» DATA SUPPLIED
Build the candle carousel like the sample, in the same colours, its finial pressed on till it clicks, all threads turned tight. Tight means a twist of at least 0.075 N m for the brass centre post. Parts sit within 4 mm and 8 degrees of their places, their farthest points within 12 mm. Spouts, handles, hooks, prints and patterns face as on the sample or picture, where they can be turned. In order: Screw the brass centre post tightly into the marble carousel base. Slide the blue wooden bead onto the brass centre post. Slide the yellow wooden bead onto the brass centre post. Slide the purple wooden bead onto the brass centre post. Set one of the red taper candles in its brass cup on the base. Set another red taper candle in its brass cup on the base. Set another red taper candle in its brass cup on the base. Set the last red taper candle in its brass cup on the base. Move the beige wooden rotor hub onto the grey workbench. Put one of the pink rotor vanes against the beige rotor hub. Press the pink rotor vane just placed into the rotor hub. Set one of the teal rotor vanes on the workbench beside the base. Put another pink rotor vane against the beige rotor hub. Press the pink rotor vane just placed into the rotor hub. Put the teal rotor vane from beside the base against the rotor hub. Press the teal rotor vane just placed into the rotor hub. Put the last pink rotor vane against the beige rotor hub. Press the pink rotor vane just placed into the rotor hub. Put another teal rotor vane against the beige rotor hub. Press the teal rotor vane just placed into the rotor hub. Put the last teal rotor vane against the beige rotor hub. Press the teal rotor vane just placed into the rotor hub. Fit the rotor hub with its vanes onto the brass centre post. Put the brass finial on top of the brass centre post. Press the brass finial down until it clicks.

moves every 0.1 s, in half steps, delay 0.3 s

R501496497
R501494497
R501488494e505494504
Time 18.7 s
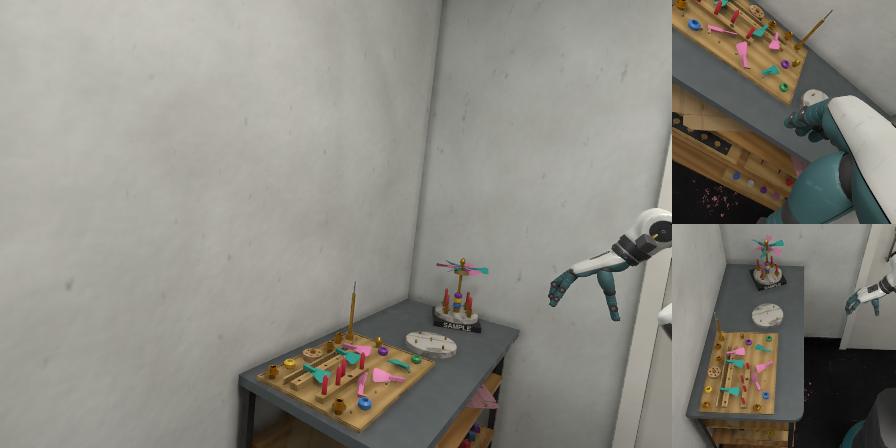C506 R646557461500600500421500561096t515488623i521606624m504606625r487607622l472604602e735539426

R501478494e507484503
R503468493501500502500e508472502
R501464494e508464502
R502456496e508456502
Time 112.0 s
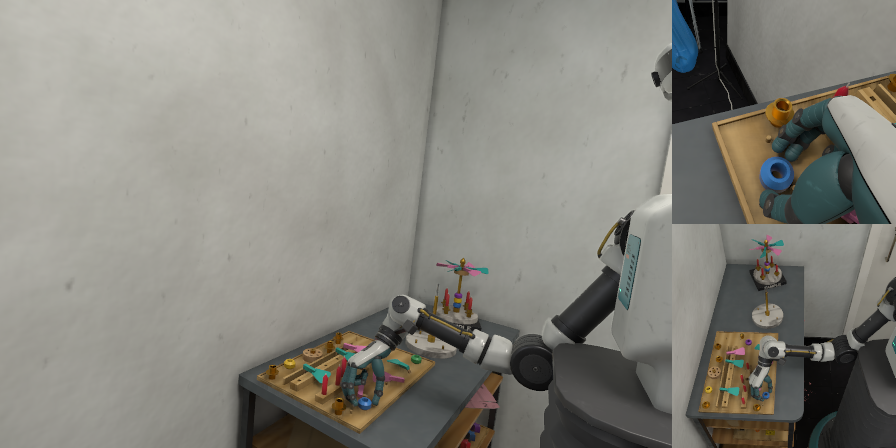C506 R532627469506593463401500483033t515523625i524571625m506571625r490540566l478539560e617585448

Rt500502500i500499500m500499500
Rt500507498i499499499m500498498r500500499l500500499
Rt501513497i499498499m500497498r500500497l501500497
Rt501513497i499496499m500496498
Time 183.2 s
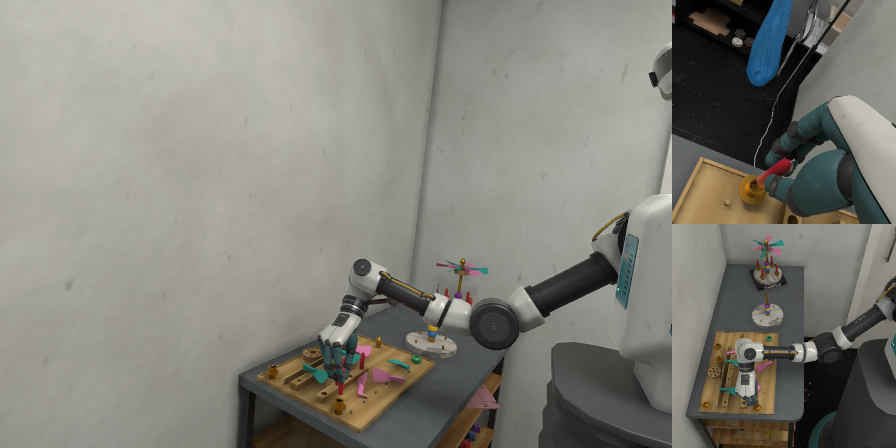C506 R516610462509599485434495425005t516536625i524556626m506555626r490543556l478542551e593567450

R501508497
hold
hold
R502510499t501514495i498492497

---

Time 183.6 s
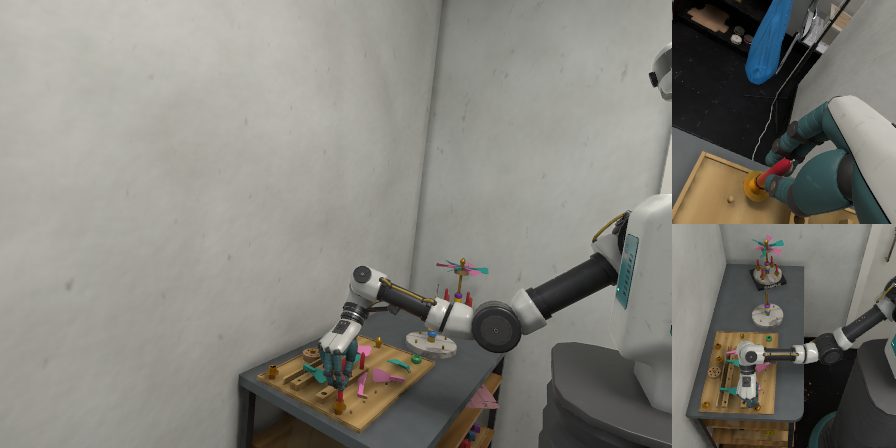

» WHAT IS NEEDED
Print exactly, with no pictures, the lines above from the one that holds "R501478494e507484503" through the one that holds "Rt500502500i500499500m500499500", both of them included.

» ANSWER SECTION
R501478494e507484503
R503468493501500502500e508472502
R501464494e508464502
R502456496e508456502
Time 112.0 s
C506 R532627469506593463401500483033t515523625i524571625m506571625r490540566l478539560e617585448

Rt500502500i500499500m500499500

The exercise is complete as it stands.